Emerging Market Stocks are (a Little) Cheap

13 March 2019
Emerging market stocks start 2019 at a discount to historical valuations, but risks abound too. EM bonds look like the surer bet

Emerging market assets have certainly been beaten up over the last 12 months. The Vanguard FTSE Emerging Markets exchange-traded fund (ticker: VWO) has lost 17%, the iShares JP Morgan Emerging Markets BondETF (EMB) 9%. Does that make them a bargain now? The short answer is: sort of, though external risks remain higher than usual, and bonds, with a few exceptions, look better than stocks.

 

Emerging-market stocks in aggregate are trading at a 27% discount to developed-market peers on a price-to-forward-earnings basis. That’s deeper than the 10-year average of 22%, says Jorge Mariscal, chief investment officer for emerging markets at UBSAsset Management. Emerging-market companies are also growing faster, with projected 6% profit expansion in 2019 against 4.5% for U.S. markets. That’s enough to expect “a bit of outperformance,” he thinks.

Not so, says Lori Heinel, deputy CIO for State Street Global Advisors. She sees the valuation advantage more than offset by higher risks in emerging markets—from smoldering trade wars to more old-school industrial companies that are vulnerable to an expected slowdown in global growth. State Street prefers U.S. stocks for 2019. “EM is cheap for a reason,” Heinel concludes.

There are pockets within emerging markets that offer more compelling value than the broad index. Financials, for instance, are trading at their lowest price-to-book values in 20 years, says Ernest Yeung, manager of the T. Rowe Price Emerging Markets Value Stock Fund (PRIJX). The emerging markets rally of 2016-17 was led by tech stocks, while banks languished thanks to overcapacity among their traditional borrowers. “EM companies are starting to spend on [capital expenditures] again, which will mean new loan growth for the banks,” he predicts. Seven of his fund’s top 10 holdings are financials led by South Africa’s Absa Group (AGRPY), Agricultural Bank of China (1288. Hong Kong), and Banco Bradesco (BBD) in Brazil.

 

UBS’ Mariscal, hunting from a country perspective, favors South Korea, where multiples have dropped close to post-2008 levels. “This is a very cyclical market that could lead the way with a better outlook for tech globally,” he says.
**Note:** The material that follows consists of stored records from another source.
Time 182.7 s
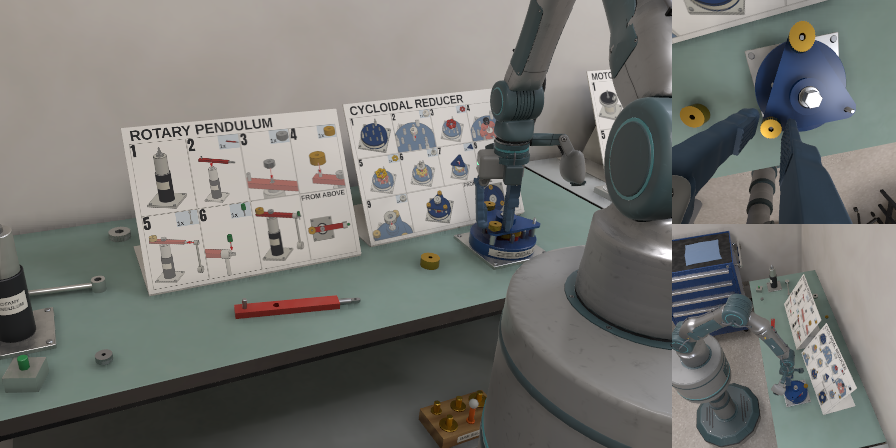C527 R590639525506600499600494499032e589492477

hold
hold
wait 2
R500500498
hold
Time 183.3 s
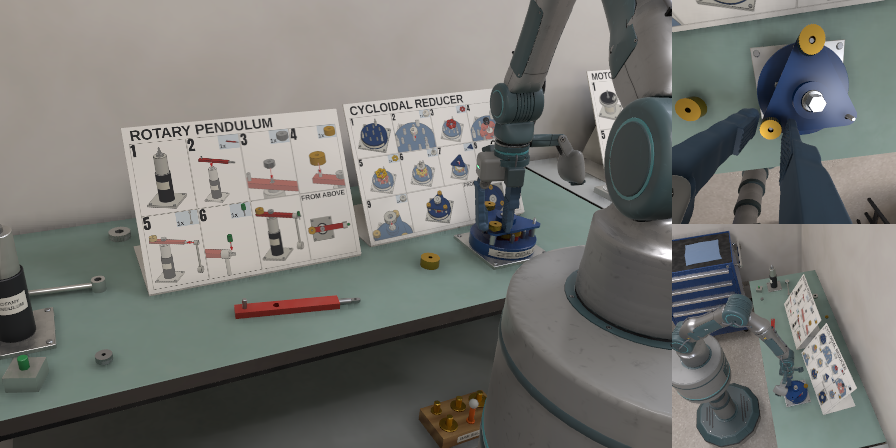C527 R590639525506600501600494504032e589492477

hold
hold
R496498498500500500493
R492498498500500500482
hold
Investors find firmer consensus on the lure of emerging-market bond prices. “I prefer bonds over stocks” in emerging markets, says Jan Dehn head of research at emerging-market specialist Ashmore Group. The standard benchmark for sovereign Eurobonds, average yield spread over U.S Treasuries currently stands around 400 basis points (4 percentage points) against a historical average of 350. (Higher yields mean lower prices.)

Reversion to the mean, plus an average underlying interest rate of 7%, would spell a 10% return for the coming year, figures Eric Baurmeister, head of emerging markets debt at Morgan Stanley . “That’s a buy signal, though not one you’re pounding on the table about,” he says.

Profit or loss from domestically issued emerging-market bonds depends largely on local currencies, which mostly sank last year. But that spells future opportunity with the U.S. dollar now 20% overvalued and the Federal Reserve signaling a hiatus in the rate increases that drove that ascendancy, Dehn argues. State Street’s Heinel agrees enough to be “trading around” downtrodden credits in the likes of Mexico, Russia, and Turkey.

The risk is that the Fed tilts hawkish again. If the 10-year Treasury note “goes back above three in the next six months, it’s hard to see much spread compression for us,” says Blaise Antin, head of emerging markets sovereign research at TCW.